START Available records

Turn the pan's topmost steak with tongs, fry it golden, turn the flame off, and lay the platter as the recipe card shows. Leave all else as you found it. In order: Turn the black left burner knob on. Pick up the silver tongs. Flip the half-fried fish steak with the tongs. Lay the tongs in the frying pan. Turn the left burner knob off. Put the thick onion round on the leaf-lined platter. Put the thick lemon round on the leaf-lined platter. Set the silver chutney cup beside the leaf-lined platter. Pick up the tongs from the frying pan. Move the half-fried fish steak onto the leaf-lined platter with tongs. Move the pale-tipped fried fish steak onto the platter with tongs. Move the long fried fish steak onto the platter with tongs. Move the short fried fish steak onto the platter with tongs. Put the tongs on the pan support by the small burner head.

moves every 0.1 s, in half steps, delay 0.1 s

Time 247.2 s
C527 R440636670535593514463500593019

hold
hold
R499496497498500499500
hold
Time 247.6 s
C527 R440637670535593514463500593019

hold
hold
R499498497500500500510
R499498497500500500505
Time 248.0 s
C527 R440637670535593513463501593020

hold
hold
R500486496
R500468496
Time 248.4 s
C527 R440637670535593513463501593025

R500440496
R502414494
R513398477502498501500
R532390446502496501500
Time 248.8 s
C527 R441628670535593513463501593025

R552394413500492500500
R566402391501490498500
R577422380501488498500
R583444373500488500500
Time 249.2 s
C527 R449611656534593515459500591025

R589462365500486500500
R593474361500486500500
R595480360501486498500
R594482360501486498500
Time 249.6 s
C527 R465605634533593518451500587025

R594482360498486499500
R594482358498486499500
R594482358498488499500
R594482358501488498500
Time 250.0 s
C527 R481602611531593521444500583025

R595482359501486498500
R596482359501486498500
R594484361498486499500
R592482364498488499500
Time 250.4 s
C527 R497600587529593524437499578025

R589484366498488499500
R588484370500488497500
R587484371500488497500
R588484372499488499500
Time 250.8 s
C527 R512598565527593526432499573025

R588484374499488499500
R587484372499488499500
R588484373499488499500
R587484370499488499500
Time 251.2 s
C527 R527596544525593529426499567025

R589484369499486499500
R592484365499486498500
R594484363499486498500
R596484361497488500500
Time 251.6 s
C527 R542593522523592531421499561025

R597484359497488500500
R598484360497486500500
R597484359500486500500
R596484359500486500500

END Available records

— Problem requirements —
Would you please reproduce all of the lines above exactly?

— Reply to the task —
Turn the pan's topmost steak with tongs, fry it golden, turn the flame off, and lay the platter as the recipe card shows. Leave all else as you found it. In order: Turn the black left burner knob on. Pick up the silver tongs. Flip the half-fried fish steak with the tongs. Lay the tongs in the frying pan. Turn the left burner knob off. Put the thick onion round on the leaf-lined platter. Put the thick lemon round on the leaf-lined platter. Set the silver chutney cup beside the leaf-lined platter. Pick up the tongs from the frying pan. Move the half-fried fish steak onto the leaf-lined platter with tongs. Move the pale-tipped fried fish steak onto the platter with tongs. Move the long fried fish steak onto the platter with tongs. Move the short fried fish steak onto the platter with tongs. Put the tongs on the pan support by the small burner head.

moves every 0.1 s, in half steps, delay 0.1 s

Time 247.2 s
C527 R440636670535593514463500593019

hold
hold
R499496497498500499500
hold
Time 247.6 s
C527 R440637670535593514463500593019

hold
hold
R499498497500500500510
R499498497500500500505
Time 248.0 s
C527 R440637670535593513463501593020

hold
hold
R500486496
R500468496
Time 248.4 s
C527 R440637670535593513463501593025

R500440496
R502414494
R513398477502498501500
R532390446502496501500
Time 248.8 s
C527 R441628670535593513463501593025

R552394413500492500500
R566402391501490498500
R577422380501488498500
R583444373500488500500
Time 249.2 s
C527 R449611656534593515459500591025

R589462365500486500500
R593474361500486500500
R595480360501486498500
R594482360501486498500
Time 249.6 s
C527 R465605634533593518451500587025

R594482360498486499500
R594482358498486499500
R594482358498488499500
R594482358501488498500
Time 250.0 s
C527 R481602611531593521444500583025

R595482359501486498500
R596482359501486498500
R594484361498486499500
R592482364498488499500
Time 250.4 s
C527 R497600587529593524437499578025

R589484366498488499500
R588484370500488497500
R587484371500488497500
R588484372499488499500
Time 250.8 s
C527 R512598565527593526432499573025

R588484374499488499500
R587484372499488499500
R588484373499488499500
R587484370499488499500
Time 251.2 s
C527 R527596544525593529426499567025

R589484369499486499500
R592484365499486498500
R594484363499486498500
R596484361497488500500
Time 251.6 s
C527 R542593522523592531421499561025

R597484359497488500500
R598484360497486500500
R597484359500486500500
R596484359500486500500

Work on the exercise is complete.